Once admitted to the Rehabilitation Institute of South Florida at Memorial Regional Hospital South, Joanie began an intensive, personalized rehabilitation program.

"I was determined to leave the hospital within one week," said Joanie. "It was like someone had unplugged the cord that connected my brain to my legs. I tried as hard as I could to take a step, mentally screaming at my legs, 'you know what to do!' but they just wouldn't move. The therapist would physically lift one foot and place it down, then the other. Finally, the connection was made.

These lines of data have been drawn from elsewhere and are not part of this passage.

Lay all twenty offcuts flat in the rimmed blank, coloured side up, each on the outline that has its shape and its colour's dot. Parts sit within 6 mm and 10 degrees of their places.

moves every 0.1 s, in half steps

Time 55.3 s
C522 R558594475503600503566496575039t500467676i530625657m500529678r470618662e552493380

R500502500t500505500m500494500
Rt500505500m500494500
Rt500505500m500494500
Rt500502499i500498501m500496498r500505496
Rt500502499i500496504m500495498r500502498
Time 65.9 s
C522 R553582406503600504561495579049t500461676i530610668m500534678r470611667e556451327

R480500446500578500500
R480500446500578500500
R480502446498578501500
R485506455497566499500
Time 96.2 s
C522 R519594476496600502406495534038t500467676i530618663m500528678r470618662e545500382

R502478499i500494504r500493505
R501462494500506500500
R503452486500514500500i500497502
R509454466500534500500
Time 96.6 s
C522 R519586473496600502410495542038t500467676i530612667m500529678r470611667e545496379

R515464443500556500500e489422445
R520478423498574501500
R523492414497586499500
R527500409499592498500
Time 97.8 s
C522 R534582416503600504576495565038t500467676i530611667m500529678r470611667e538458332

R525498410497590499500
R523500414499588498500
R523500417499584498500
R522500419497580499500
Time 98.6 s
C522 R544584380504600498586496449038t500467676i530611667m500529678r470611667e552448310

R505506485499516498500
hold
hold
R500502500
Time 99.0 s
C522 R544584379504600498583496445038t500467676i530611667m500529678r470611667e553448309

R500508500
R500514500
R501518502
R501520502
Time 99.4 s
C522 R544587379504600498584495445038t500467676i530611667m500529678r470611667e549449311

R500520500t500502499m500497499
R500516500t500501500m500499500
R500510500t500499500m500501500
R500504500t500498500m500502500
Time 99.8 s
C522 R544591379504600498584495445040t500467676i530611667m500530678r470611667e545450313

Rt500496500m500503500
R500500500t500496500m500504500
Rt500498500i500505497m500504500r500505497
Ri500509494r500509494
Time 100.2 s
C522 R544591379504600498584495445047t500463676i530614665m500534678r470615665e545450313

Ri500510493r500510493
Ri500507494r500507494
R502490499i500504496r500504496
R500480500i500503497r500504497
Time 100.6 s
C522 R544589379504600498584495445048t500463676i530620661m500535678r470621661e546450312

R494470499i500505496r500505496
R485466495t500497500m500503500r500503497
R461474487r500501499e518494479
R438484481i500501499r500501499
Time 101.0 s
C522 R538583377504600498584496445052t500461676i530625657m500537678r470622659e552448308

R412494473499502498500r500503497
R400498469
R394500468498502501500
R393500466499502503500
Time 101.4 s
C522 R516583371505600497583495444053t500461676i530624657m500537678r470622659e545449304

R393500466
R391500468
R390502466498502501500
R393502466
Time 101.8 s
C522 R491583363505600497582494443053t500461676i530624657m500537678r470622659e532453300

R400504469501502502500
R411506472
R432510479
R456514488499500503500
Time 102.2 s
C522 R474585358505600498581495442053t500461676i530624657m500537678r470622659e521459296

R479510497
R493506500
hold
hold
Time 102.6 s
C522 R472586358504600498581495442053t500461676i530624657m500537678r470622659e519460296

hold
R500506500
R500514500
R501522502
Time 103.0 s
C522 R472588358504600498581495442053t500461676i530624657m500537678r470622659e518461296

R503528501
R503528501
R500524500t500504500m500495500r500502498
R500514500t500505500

My feet remembered."

In addition to regaining use of her arms and legs, the rehabilitation team would help Joanie practice daily, practical tasks.

"For example, I walk my dogs every morning, so I literally practiced bending over and pretending to clean up after my dogs," says Joanie. "I was dizzy and lost my balance. I realized that I needed to re-learn even the simplest tasks."

Once discharged, Joanie continued her daily therapy at home. She had her sights set on mastering even bigger goals.

"Every day I ran on the treadmill, gripping the handles to keep from falling," says Joanie. "I watched underwater videos as I ran, swearing to myself that one day, I would dive again."

Determination and a positive spirit paid off. A follow-up angiogram showed two torn arteries in her neck, a possible explanation for her stroke. Once the arteries healed, doctors gave Joanie the green light to dive again.

"I bawled my eyes out the first time I dove again," says Joanie. "It's overwhelming to think of all I have accomplished. I couldn't have done it without the amazing support of the rehabilitation team, my family and friends."

An Advocate and an Inspiration

Because of her amazing recovery and attitude, Joanie was asked to serve on both the hospital's Patient Advisory Council board and as a patient representative on the quarterly Physician's Quality Control Panel.

"It's a huge responsibility," said Joanie. "I'm honored to be able to give back to Memorial and advocate for its patients."

Most importantly, Joanie hopes her story will inspire others to find courage and to cherish every day.

"My perspective has changed the most since my stroke. I even had wrist bands engraved with the words 'Got Balance,' a metaphor for not only how I feel physically, but for my life in general," says Joanie. "I completed a half marathon and recently returned from a dive trip in Indonesia. I truly have my life back – thanks to Memorial!"